John_Maxwell comments on Alignment By Default

John_Maxwell 15 Aug 2020 10:15 UTC
LW: 8 AF: 3
0
AF
Some notes on the loss function in unsupervised learning:

Since an unsupervised learner is generally just optimized for predictive power

I think it’s worthwhile to distinguish the loss function that’s being optimized during unsupervised learning, vs what the practitioner is optimizing for. Yes, the loss function being optimized in an unsupervised learning system is frequently minimization of reconstruction error or similar. But when I search for “unsupervised learning review” on Google Scholar, I find this highly cited paper by Bengio et al. The abstract talks a lot about learning useful representations and says nothing about predictive power. In other words, learning “natural abstractions” appears to be pretty much the entire game from a practitioner perspective.

And in the same way supervised learning has dials such as regularization which let us control the complexity of our model, unsupervised learning has similar dials.

For clustering, we could achieve 0 reconstruction error (or equivalently, explain all the variation in the data) by putting every data point in its own cluster, but that would completely defeat the point. The elbow method is a well-known heuristic for figuring out what the “right” number of clusters in a dataset is.

Similarly, we could achieve 0 reconstruction error with an autoencoder by making the number of dimensions in the bottleneck be equal to the number of dimensions in the original input, but again, that would completely defeat the point. Someone on the Stats Stackexchange says that there is no standard way to select the number of dimensions for an autoencoder. (For reference, the standard way to select the regularization parameter which controls complexity in supervised learning would obviously be through cross-validation.) However, I suspect this is a tractable research problem.

It was interesting that you mentioned the noise of air molecules, because one unsupervised learning trick is to deliberately introduce noise into the input to see if the system has learned “natural” representations which allow it to reconstruct the original noise-free input. See denoising autoencoder. This is the kind of technique which might allow an autoencoder to learn natural representations even if the number of dimensions in the bottleneck is equal to the number of dimensions in the original input.
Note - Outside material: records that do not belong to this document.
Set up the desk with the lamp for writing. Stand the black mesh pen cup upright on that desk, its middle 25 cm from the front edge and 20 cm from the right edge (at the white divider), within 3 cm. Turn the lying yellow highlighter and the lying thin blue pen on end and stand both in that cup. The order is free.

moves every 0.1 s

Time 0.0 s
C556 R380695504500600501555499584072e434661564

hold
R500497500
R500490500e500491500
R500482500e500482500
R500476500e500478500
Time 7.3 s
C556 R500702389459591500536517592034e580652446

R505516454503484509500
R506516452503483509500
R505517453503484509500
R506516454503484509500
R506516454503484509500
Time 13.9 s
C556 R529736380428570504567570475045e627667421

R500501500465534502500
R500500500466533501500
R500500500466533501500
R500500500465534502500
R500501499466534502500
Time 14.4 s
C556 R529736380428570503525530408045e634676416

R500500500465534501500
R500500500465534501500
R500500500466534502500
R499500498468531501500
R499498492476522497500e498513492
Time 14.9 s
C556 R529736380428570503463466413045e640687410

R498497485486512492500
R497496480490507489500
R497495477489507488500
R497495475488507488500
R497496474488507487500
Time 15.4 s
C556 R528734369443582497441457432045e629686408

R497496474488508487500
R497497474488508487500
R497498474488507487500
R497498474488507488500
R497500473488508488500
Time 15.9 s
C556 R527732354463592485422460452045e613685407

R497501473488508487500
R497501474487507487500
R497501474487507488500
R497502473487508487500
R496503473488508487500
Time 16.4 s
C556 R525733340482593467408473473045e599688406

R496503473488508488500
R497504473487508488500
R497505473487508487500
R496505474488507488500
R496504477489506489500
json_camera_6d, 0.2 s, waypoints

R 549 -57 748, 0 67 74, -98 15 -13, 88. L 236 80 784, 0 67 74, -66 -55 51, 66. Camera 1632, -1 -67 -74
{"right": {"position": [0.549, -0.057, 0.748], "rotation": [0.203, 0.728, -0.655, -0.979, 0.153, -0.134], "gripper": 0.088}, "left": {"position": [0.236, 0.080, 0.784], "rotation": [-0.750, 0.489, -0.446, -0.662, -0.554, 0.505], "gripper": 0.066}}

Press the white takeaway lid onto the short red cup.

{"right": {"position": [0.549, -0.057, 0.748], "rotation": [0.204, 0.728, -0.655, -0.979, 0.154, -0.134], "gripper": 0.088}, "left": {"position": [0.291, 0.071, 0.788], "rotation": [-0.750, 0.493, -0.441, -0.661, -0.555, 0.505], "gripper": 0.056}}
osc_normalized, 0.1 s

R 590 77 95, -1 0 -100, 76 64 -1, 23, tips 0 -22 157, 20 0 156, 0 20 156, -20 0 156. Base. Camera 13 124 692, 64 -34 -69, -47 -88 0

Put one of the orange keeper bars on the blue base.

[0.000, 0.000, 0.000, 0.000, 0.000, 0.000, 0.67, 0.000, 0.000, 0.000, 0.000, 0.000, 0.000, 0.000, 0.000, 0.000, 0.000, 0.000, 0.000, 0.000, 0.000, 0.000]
BTW, here’s an interesting-looking (pessimistic) paper I found while researching this comment: Challenging Common Assumptions in the Unsupervised Learning of Disentangled Representations

You brought up microscope AI. I think a promising research direction here may be to formulate a notion of “ease of interpretability” which can be added as an additional term to an unsupervised loss function (the same way we might, for example, add a term to a clustering algorithm’s loss function so that in addition to minimizing reconstruction error, it also seeks to minimize the number of clusters).

Hardcoding “human values” by hand is hopeless, but hardcoding “ease of human interpretability” by hand seems much more promising, since ease of human interpretability is likely to correspond to easily formalizable notions such as simplicity. Also, if your hardcoded notion of “ease of human interpretability” turns out to be slightly wrong, that’s not a catastrophe: you just get an ML model which is a bit harder to interpret than you might like.

Another option is to learn a notion of what constitutes an interpretable model by e.g. collecting “ease of interpretability” data from human microscope users.

Of course, one needs to be careful that any interpretability term does not get too much weight in the loss function, because if it does, we may stop learning the “natural” abstractions that we desire (assuming a worst-case scenario where human interpretability is anticorrelated with “naturalness”). The best approach may be to learn two models, one of which was optimized for interpretability and one of which wasn’t, and only allow our system to take action when the two models agree. I guess mesa-optimizers in the non-interpretable model are still a worry though.
What links here?
- John_Maxwell's comment on Testing The Natural Abstraction Hypothesis: Project Intro by johnswentworth (9 Apr 2021 5:40 UTC; 39 points)
- johnswentworth 15 Aug 2020 18:27 UTC
  LW: 6 AF: 3
  AF Parent
  This comment definitely wins the award for best comment on the post so far. Great ideas, highly relevant links.
  I especially like the deliberate noise idea. That plays really nicely with natural abstractions as information-relevant-far-away: we can intentionally insert noise along particular dimensions, and see how that messes with prediction far away (either via causal propagation or via loss of information directly). As long as most of the noise inserted is not along the dimensions relevant to the high-level abstraction, denoising should be possible. So it’s very plausible that denoising autoencoders are fairly-directly incentivized to learn natural abstractions. That’ll definitely be an interesting path to pursue further.
  Assuming that the denoising autoencoder objective more-or-less-directly incentivizes natural abstractions, further refinements on that setup could very plausibly turn into a useful “ease of interpretability” objective.
  - John_Maxwell 18 Aug 2020 9:31 UTC
    LW: 2 AF: 1
    AF Parent
    
    This comment definitely wins the award for best comment on the post so far.
    
    Thanks!
    
    I don’t consider myself an expert on the unsupervised learning literature by the way, I expect there is more cool stuff to be found.